Finlay Bean fell early on for three after Yorkshire had been put in, brilliantly caught by keeper Blake who dived to his right to clutch a fast-travelling inside-edge when the left-hander was beaten off the pitch by a fine ball from James Taylor.

Luxton, however, was soon into his stride with regal offside fours off both Matt Dunn and Taylor, and the young opener dominated a second wicket stand of 97 in 13 overs with Shan Masood until the Pakistan Test captain gloved a hook at a McKerr bouncer to Blake to go for 24.

Wharton advanced to loft Steel’s leg-spin over mid off for four and, next ball, carved him wide of long on for six, but on 22 he connected well enough with a scooped sweep at left-arm spinner Yousef Majid only to see Steel pull off a stunning one-handed catch at short fine leg, quickly back-pedalling and diving away to his right.

Then came the second rain break at 139 for three, with Luxton already on 76 from 67 balls, but he sacrificed the chance of a maiden List A hundred when, soon after resuming again on 81 following the final weather interruption, he skied a catch swinging hard at Dunn.

Hill had by then launched a six over long on off Majid and it was not long before he completed a fine fifty by pulling McKerr for his eighth four.

Steel removed both Hill and Dom Bess in the 31st over, convincing Surrey captain Burns to keep him on for the final over of the innings.

It backfired badly with Revis pulling the first ball high over the mid-wicket ropes before finishing the over with three successive sixes – a full toss smoked over long on, a length ball hit straight and another short one also pulled dismissively into the stands.

Yorkshire opener and top-scorer Will Luxton said: “We spoke before the game about the importance of making a good start in this competition, especially coming up against Surrey at the Oval, and it was great to get the win.

“It was an excellent all-round team performance with everyone chipping in and we’re very happy.

“Hopefully this will set the tone for the rest of the competition and, personally, it is nice to get the opportunity to open the innings. I am grateful for that chance to show what I can do.
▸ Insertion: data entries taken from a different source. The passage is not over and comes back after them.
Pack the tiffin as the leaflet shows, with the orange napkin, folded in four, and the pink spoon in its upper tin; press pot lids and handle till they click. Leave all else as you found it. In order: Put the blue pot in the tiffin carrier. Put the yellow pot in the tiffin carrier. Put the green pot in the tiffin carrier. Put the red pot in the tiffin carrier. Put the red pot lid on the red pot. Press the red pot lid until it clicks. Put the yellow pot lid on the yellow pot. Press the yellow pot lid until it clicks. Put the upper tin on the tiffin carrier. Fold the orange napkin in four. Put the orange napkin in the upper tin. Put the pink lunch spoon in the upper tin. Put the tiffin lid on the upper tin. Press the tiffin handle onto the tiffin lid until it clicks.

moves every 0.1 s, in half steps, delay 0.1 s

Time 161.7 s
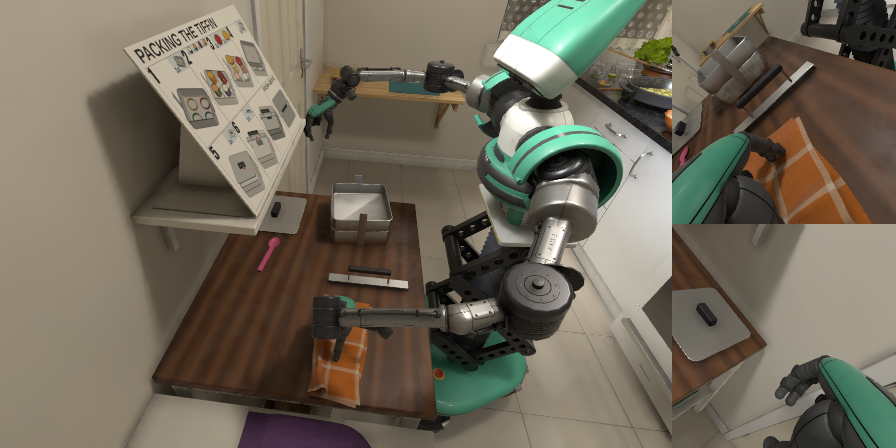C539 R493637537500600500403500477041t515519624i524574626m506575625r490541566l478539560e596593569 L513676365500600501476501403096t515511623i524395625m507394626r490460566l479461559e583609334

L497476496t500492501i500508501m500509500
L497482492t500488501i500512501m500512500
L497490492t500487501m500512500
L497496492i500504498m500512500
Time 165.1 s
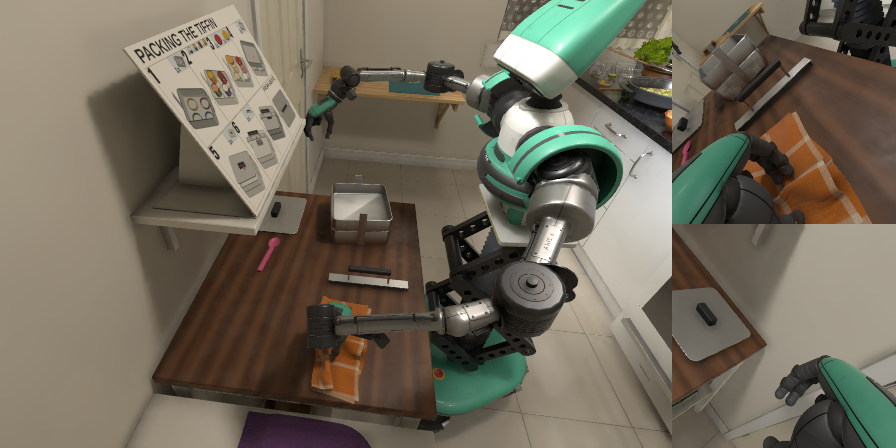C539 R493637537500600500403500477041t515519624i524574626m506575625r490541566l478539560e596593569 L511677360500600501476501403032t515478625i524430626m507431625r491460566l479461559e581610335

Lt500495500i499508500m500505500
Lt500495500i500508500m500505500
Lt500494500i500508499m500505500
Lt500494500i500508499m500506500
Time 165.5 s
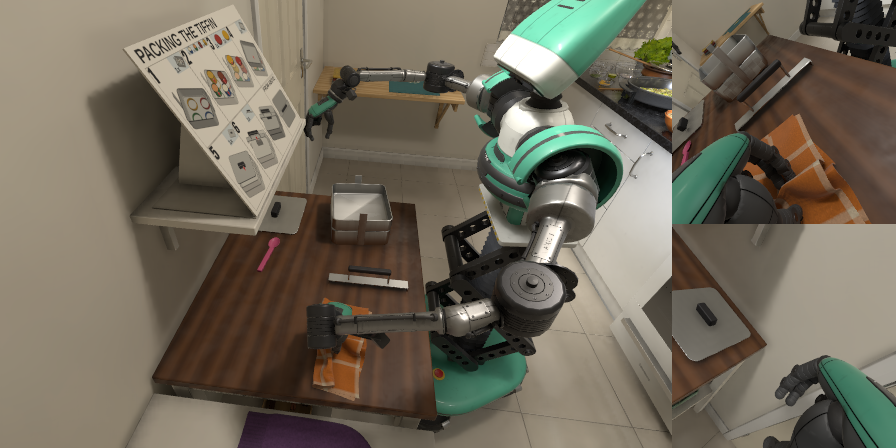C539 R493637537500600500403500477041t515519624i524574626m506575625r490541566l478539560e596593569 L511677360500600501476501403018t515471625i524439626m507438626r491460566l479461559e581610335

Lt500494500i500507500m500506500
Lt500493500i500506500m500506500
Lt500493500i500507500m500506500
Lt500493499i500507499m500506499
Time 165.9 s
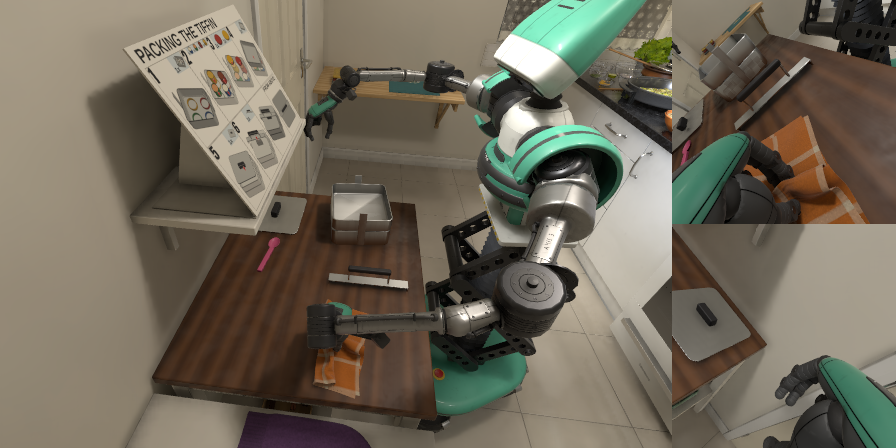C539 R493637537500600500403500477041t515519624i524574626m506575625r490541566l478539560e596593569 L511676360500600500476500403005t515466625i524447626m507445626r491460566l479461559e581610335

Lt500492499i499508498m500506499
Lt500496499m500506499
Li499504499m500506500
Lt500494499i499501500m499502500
“George (Hill) also played very well and then Matt (Revis) hit those sixes in the final over to make sure we got to a challenging total.”

Surrey’s Ryan Patel said: “We could have been better in the power plays and we have spoken after the game about what we need to do better.

“But it is always small margins in games that get reduced in overs and they took advantage of coming back out for the last seven overs of their innings, having had it reduced to 33, with seven wickets still left.

“We did well in the end to get to 222 ourselves so it’s not all doom and gloom and we look forward to the next game.”